Клодий с удивлением посматривал на своего всегда невозмутимого и спокойного помощника, но ничего не говорил. Он знал, что Альбин не делает ничего просто так.
– Скорее! Скорее! – продолжал торопить тот.
Но как они ни спешили, все равно, как и предупреждал пресвитер, в порту уже начался тщательный осмотр всего вывозимого из Рима. Около каждого готового к отплытию корабля краснели плащи преторианцев. По палубам как никогда спешно сновали таможенники.
Увидев их, Клодий недовольно сказал:
– Ловят, что ли, кого? Или ищут какую-нибудь золотую ложку, похищенную в императорском дворце?..
– Да, – с упавшим сердцем согласился Альбин. Как-то нехорошо, тревожно сразу сделалось у него на душе.

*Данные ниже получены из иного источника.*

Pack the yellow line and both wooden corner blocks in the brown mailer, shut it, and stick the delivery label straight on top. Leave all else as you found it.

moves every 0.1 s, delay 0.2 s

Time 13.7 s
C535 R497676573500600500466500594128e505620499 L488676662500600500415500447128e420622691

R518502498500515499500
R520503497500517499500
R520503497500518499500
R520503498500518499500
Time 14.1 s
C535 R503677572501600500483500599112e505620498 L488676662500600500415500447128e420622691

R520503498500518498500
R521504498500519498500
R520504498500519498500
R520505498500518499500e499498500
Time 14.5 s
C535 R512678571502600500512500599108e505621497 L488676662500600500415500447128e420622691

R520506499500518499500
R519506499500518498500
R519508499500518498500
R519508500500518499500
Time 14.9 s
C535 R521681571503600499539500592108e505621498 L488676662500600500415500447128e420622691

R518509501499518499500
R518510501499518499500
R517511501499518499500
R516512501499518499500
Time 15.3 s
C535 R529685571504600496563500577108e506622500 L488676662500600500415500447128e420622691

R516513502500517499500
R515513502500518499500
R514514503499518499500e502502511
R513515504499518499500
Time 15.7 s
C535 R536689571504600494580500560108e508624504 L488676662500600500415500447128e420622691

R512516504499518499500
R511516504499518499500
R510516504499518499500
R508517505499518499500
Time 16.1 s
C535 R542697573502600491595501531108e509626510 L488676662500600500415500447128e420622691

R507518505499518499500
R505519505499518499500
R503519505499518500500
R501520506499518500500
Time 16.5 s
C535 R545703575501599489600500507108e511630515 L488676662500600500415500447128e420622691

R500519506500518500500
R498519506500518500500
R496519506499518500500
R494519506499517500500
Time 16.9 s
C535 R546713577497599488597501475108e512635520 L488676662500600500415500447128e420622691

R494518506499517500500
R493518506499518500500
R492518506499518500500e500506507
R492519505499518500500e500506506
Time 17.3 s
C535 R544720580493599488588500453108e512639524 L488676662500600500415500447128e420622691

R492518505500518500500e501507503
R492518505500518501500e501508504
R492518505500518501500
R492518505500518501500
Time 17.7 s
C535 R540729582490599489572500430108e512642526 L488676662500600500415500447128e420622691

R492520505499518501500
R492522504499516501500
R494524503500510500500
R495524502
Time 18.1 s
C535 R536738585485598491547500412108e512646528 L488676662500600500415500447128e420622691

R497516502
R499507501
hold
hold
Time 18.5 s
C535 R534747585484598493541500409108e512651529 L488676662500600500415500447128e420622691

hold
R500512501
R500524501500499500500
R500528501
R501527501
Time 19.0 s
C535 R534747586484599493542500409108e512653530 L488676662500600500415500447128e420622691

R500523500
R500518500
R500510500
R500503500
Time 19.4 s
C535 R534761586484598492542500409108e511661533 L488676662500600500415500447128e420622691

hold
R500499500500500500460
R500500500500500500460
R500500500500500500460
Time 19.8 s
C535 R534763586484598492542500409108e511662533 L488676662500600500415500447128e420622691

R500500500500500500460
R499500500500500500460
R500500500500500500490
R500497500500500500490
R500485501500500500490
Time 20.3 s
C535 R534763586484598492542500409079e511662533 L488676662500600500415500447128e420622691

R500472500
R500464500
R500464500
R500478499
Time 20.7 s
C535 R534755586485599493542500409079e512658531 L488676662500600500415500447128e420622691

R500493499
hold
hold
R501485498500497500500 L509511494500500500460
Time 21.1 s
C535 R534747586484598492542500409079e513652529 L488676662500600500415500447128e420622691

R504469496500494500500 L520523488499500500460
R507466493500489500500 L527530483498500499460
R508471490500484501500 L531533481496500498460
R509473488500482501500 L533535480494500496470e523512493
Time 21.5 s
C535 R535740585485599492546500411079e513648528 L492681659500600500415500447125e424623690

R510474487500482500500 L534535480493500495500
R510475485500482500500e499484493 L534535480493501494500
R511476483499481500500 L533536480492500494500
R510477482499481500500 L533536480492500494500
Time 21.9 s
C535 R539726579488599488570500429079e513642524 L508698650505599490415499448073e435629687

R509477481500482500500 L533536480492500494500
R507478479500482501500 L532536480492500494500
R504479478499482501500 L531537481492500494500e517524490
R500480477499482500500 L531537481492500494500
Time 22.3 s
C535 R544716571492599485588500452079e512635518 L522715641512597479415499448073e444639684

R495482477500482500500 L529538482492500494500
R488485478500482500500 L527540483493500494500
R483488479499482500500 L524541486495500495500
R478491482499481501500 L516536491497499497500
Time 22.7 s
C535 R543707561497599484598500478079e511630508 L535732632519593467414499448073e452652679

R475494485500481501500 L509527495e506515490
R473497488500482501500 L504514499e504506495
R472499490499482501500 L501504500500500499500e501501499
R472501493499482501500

Только ни о чем не подозревавший Клодий был беззаботен.
– Нам-то чего бояться? – усмехнулся он.
– А хотя бы шторма! – Альбин показал рукой на совершенно безоблачное небо и, облизнув пересохшие губы, предложил: – В любом случае нужно сразу предложить таможенникам как можно больше золота, чтобы они не задерживали нас!
– Что это ты сегодня такой торопливый? – покосился на помощника Клодий, но, поразмыслив, согласился: – А впрочем, ты, как всегда, прав. Нечего нам тут стоять! Терпеть не могу суеты и этих преторианцев!
Они поднялись на свой корабль, украшенный золоченой стрелой на акростолии[5]5
Оконечность корабельного носа.
[Закрыть], около которого, как сразу заметил Альбин, стояло вдвое больше преторианцев.
Два таможенника тут же подошли к ним, и старший виновато сказал:
– Прости, Клодий, служба!
– Понимаю, – кивнул тот, незаметно всовывая в руку таможенника тяжелый кошель с золотом.
Но он, вопреки обыкновению, принялся отказываться от взятки, шепнув:
– Нельзя! Сегодня нам приказано как можно тщательней обыскать все корабли!
– Ну так обыскивайте! – недоуменно пожал плечами Клодий. – А мы тут при чем?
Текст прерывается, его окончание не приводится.